Under the Equality Act 2010, which superseded the Race Relations Act 1976, if there are facts from which the Employment Tribunal (ET) could decide, in the absence of any other explanation, that an employer has committed a discriminatory act, it is then necessary for the employer to prove otherwise in order to defend the claim.
In Veolia Environmental Services UK v Gumbs, the Employment Appeal Tribunal (EAT) upheld a race discrimination claim brought by a black refuse worker and provided guidance on this recurrently thorny issue.
Marlon Gumbs began working for Veolia Environmental Services UK in 2003 as an agency worker and later became an employee. He claimed to have repeatedly expressed a wish to qualify to drive a rubbish collection vehicle, but his employer failed to consider him for this role, even after he had subsequently paid for his own training and passed the LGV test, and there was a shortage of drivers. In addition, in April 2009, ostensibly because of budget cuts, he was taken off rubbish collection duties and demoted to work on foot with a street barrow, although this arrangement only lasted three days.
At the ET, Mr Gumbs successfully argued that he had been denied promotion and assessment for a driving role on grounds of his race following a personality clash with his manager. The ET also found that his employer had provided a ‘superfluity’ of reasons, not all of which were consistent, as to why Mr Gumbs had been transferred to working on foot and in so doing had failed to provide satisfactory evidence for its conduct.

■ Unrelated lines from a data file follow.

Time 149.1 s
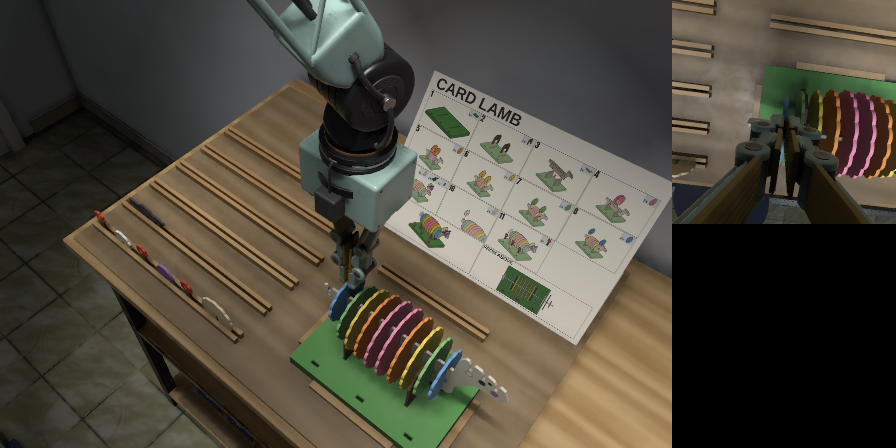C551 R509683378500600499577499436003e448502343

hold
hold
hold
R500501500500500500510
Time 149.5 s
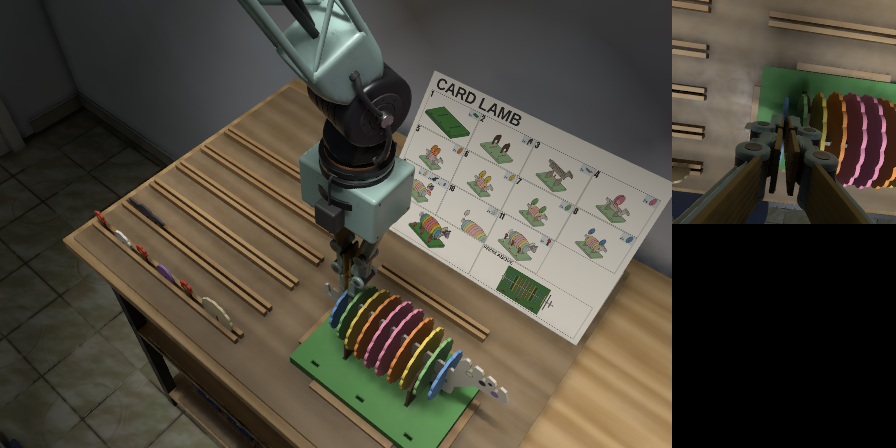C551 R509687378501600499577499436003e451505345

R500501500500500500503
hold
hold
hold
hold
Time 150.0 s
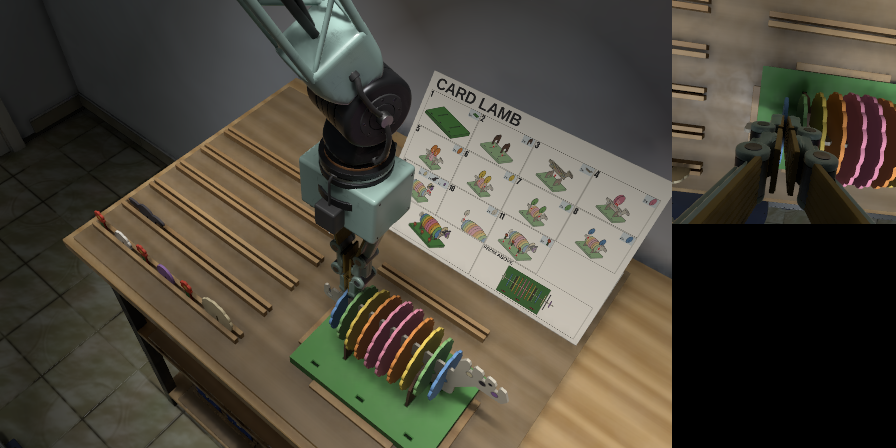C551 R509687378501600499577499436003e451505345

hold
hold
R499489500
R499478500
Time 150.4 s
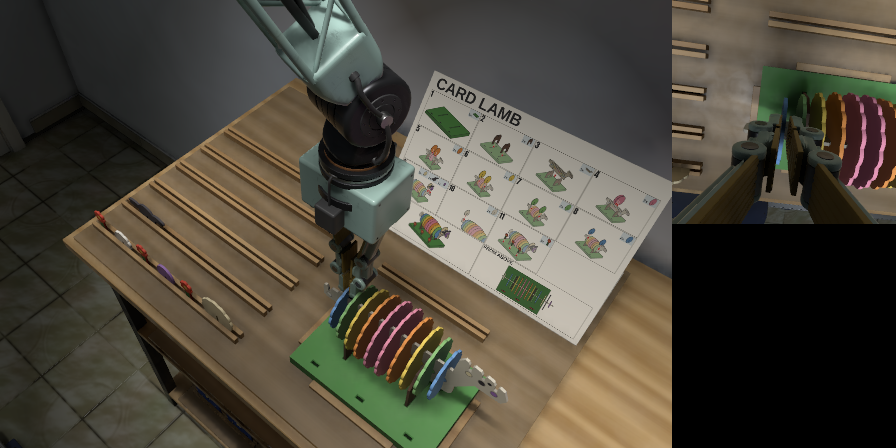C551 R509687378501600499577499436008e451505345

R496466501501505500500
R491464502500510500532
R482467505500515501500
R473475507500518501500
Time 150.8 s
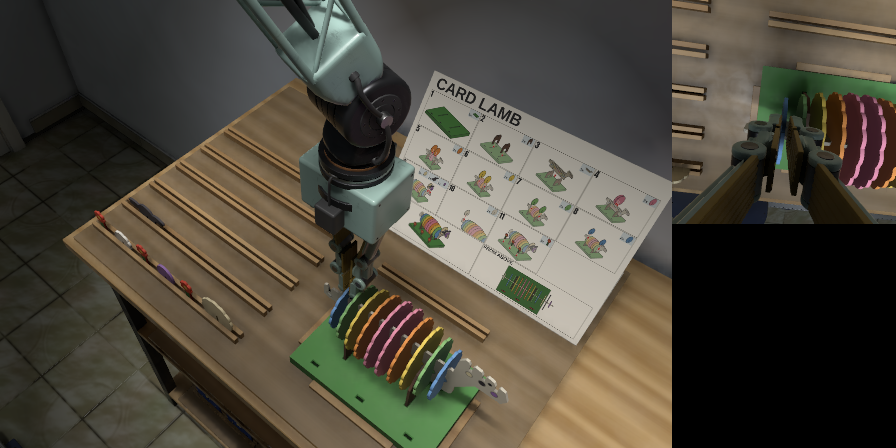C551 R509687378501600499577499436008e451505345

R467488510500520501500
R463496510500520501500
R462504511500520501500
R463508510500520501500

On appeal, it was submitted that the ET had wrongly reversed the burden of proof so as to require the employer to provide a non-discriminatory explanation for the different treatment meted out to Mr Gumbs. It was argued that there was no evidential basis for that approach. Evidence of unreasonable behaviour is not enough to conclude that an act has discriminatory potential and the ET’s decision was perverse.
However, in dismissing the appeal, the EAT noted that no other employee had been treated in the same way as Mr Gumbs and judged that the ET had not erred in taking into account that there had been differing and inconsistent explanations of its conduct put forward by his employer when determining that the burden of proof had been reversed. The EAT did not think that the ET had misdirected itself as to Mr Gumb’s demotion or driving assessment and had reached findings that were open to it on the evidence before it.
Acknowledging that the burden of proof and inferences of discrimination remain ‘difficult and controversial’ topics, the EAT found that such issues are intensely fact sensitive and that the decisions of ETs in such cases should only be interfered with ‘in the clearest case of misdirection or perversity’.